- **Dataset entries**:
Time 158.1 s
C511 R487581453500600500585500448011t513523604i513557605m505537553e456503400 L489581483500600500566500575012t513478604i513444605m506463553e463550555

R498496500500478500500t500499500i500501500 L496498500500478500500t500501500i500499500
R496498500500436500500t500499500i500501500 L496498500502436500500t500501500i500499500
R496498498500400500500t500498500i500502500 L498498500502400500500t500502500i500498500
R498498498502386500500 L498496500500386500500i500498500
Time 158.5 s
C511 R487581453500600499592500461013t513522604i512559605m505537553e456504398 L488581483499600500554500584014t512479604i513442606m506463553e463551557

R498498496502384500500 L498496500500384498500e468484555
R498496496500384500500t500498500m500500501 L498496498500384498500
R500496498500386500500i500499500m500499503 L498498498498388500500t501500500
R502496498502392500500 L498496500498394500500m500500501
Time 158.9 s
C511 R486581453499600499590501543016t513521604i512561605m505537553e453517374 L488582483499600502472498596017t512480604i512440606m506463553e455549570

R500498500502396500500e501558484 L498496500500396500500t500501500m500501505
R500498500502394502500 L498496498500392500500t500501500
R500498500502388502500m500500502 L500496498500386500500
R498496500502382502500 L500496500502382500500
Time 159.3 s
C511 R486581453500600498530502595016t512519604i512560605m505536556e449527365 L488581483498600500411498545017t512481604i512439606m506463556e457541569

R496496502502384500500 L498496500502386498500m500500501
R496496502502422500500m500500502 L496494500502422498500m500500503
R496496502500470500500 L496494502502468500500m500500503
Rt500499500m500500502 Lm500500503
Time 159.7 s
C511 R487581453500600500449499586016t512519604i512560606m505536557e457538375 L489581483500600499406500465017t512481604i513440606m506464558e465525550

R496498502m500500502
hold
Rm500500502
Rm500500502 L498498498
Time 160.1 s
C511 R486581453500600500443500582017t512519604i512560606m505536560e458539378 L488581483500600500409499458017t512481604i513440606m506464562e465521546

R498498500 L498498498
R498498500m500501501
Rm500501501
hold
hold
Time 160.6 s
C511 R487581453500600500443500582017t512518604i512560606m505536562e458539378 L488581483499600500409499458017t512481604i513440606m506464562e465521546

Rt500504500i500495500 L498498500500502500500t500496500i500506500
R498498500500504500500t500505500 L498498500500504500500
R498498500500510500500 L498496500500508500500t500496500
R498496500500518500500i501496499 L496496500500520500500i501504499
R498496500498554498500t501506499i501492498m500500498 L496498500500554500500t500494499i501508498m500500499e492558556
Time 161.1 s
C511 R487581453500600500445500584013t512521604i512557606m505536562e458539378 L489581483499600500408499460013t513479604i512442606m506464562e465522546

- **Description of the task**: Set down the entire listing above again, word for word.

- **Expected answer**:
Time 158.1 s
C511 R487581453500600500585500448011t513523604i513557605m505537553e456503400 L489581483500600500566500575012t513478604i513444605m506463553e463550555

R498496500500478500500t500499500i500501500 L496498500500478500500t500501500i500499500
R496498500500436500500t500499500i500501500 L496498500502436500500t500501500i500499500
R496498498500400500500t500498500i500502500 L498498500502400500500t500502500i500498500
R498498498502386500500 L498496500500386500500i500498500
Time 158.5 s
C511 R487581453500600499592500461013t513522604i512559605m505537553e456504398 L488581483499600500554500584014t512479604i513442606m506463553e463551557

R498498496502384500500 L498496500500384498500e468484555
R498496496500384500500t500498500m500500501 L498496498500384498500
R500496498500386500500i500499500m500499503 L498498498498388500500t501500500
R502496498502392500500 L498496500498394500500m500500501
Time 158.9 s
C511 R486581453499600499590501543016t513521604i512561605m505537553e453517374 L488582483499600502472498596017t512480604i512440606m506463553e455549570

R500498500502396500500e501558484 L498496500500396500500t500501500m500501505
R500498500502394502500 L498496498500392500500t500501500
R500498500502388502500m500500502 L500496498500386500500
R498496500502382502500 L500496500502382500500
Time 159.3 s
C511 R486581453500600498530502595016t512519604i512560605m505536556e449527365 L488581483498600500411498545017t512481604i512439606m506463556e457541569

R496496502502384500500 L498496500502386498500m500500501
R496496502502422500500m500500502 L496494500502422498500m500500503
R496496502500470500500 L496494502502468500500m500500503
Rt500499500m500500502 Lm500500503
Time 159.7 s
C511 R487581453500600500449499586016t512519604i512560606m505536557e457538375 L489581483500600499406500465017t512481604i513440606m506464558e465525550

R496498502m500500502
hold
Rm500500502
Rm500500502 L498498498
Time 160.1 s
C511 R486581453500600500443500582017t512519604i512560606m505536560e458539378 L488581483500600500409499458017t512481604i513440606m506464562e465521546

R498498500 L498498498
R498498500m500501501
Rm500501501
hold
hold
Time 160.6 s
C511 R487581453500600500443500582017t512518604i512560606m505536562e458539378 L488581483499600500409499458017t512481604i513440606m506464562e465521546

Rt500504500i500495500 L498498500500502500500t500496500i500506500
R498498500500504500500t500505500 L498498500500504500500
R498498500500510500500 L498496500500508500500t500496500
R498496500500518500500i501496499 L496496500500520500500i501504499
R498496500498554498500t501506499i501492498m500500498 L496498500500554500500t500494499i501508498m500500499e492558556
Time 161.1 s
C511 R487581453500600500445500584013t512521604i512557606m505536562e458539378 L489581483499600500408499460013t513479604i512442606m506464562e465522546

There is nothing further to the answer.